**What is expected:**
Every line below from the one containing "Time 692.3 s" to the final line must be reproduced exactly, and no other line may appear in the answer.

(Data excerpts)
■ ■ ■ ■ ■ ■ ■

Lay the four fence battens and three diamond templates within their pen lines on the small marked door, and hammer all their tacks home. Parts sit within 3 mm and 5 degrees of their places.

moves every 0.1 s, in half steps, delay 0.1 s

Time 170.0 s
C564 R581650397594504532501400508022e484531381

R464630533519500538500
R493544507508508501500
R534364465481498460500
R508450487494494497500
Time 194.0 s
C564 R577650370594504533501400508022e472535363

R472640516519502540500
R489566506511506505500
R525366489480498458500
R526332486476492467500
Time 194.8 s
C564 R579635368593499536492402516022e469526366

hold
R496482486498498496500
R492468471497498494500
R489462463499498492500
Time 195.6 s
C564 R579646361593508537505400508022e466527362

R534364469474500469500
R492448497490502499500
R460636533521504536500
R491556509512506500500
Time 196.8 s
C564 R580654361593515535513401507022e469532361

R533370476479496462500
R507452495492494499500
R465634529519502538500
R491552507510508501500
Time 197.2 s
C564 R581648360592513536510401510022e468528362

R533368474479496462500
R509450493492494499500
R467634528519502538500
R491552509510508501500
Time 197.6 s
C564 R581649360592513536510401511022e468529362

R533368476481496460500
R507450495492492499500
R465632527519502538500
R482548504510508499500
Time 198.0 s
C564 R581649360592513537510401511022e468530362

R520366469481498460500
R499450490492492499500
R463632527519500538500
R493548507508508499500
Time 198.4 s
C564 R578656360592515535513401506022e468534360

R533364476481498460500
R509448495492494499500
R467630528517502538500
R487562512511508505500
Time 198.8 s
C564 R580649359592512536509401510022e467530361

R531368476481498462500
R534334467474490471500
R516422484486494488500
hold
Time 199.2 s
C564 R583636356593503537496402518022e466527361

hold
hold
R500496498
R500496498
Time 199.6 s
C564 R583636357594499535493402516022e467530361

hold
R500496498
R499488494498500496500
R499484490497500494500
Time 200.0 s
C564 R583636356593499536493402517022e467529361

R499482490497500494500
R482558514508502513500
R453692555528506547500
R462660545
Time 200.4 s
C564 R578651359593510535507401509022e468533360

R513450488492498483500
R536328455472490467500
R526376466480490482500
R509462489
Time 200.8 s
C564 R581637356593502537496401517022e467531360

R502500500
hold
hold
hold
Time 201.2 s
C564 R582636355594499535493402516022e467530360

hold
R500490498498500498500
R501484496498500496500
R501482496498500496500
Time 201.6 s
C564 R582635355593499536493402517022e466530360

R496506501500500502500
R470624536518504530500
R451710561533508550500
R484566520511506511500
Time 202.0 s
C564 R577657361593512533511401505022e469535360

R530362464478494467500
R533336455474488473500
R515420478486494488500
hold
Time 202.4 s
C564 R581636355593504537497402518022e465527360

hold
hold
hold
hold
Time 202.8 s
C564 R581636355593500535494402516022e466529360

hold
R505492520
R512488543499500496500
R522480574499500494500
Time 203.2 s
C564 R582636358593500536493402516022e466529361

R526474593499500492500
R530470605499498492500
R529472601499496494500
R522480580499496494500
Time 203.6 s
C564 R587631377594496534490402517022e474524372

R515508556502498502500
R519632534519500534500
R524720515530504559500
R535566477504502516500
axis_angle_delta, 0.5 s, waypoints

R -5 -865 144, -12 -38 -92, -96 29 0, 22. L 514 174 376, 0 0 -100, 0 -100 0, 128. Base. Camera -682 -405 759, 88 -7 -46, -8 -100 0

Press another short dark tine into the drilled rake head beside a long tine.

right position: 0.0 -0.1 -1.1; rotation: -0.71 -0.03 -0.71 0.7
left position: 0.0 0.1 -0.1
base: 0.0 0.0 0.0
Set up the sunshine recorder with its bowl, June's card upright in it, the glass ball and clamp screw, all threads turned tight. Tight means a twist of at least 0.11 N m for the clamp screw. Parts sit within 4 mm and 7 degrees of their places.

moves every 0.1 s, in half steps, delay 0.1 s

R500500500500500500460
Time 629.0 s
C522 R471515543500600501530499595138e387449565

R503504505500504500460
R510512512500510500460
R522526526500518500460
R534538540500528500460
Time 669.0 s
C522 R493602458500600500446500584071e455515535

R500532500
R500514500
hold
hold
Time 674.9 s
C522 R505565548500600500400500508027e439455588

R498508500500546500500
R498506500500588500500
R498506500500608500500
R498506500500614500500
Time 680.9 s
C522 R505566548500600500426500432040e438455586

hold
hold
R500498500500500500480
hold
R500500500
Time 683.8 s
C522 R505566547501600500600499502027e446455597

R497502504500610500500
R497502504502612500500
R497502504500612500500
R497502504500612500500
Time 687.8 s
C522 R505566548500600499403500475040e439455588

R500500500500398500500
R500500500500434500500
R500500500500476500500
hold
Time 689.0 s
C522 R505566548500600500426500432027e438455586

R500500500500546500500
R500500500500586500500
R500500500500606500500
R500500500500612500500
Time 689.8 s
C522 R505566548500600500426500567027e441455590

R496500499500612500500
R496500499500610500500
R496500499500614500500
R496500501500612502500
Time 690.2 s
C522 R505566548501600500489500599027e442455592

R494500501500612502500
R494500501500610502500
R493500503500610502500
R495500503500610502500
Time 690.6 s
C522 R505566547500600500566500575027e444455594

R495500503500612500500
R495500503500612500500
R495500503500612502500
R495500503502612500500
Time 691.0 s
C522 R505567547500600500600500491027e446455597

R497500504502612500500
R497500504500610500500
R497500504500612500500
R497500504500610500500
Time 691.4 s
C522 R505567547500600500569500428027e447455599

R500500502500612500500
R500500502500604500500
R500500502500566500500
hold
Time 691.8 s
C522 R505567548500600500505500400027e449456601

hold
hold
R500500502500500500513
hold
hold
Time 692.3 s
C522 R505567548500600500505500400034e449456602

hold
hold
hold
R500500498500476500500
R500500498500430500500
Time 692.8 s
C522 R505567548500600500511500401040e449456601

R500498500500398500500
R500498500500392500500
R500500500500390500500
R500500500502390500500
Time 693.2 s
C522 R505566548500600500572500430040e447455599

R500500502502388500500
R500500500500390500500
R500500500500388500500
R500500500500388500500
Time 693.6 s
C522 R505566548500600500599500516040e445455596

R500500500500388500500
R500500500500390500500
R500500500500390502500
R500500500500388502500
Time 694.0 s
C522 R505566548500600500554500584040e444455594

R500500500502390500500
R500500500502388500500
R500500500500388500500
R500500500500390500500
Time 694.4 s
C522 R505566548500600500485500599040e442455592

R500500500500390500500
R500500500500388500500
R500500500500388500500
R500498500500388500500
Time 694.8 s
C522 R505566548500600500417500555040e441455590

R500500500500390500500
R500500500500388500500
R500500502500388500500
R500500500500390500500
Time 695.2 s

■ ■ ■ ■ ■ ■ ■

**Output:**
Time 692.3 s
C522 R505567548500600500505500400034e449456602

hold
hold
hold
R500500498500476500500
R500500498500430500500
Time 692.8 s
C522 R505567548500600500511500401040e449456601

R500498500500398500500
R500498500500392500500
R500500500500390500500
R500500500502390500500
Time 693.2 s
C522 R505566548500600500572500430040e447455599

R500500502502388500500
R500500500500390500500
R500500500500388500500
R500500500500388500500
Time 693.6 s
C522 R505566548500600500599500516040e445455596

R500500500500388500500
R500500500500390500500
R500500500500390502500
R500500500500388502500
Time 694.0 s
C522 R505566548500600500554500584040e444455594

R500500500502390500500
R500500500502388500500
R500500500500388500500
R500500500500390500500
Time 694.4 s
C522 R505566548500600500485500599040e442455592

R500500500500390500500
R500500500500388500500
R500500500500388500500
R500498500500388500500
Time 694.8 s
C522 R505566548500600500417500555040e441455590

R500500500500390500500
R500500500500388500500
R500500502500388500500
R500500500500390500500
Time 695.2 s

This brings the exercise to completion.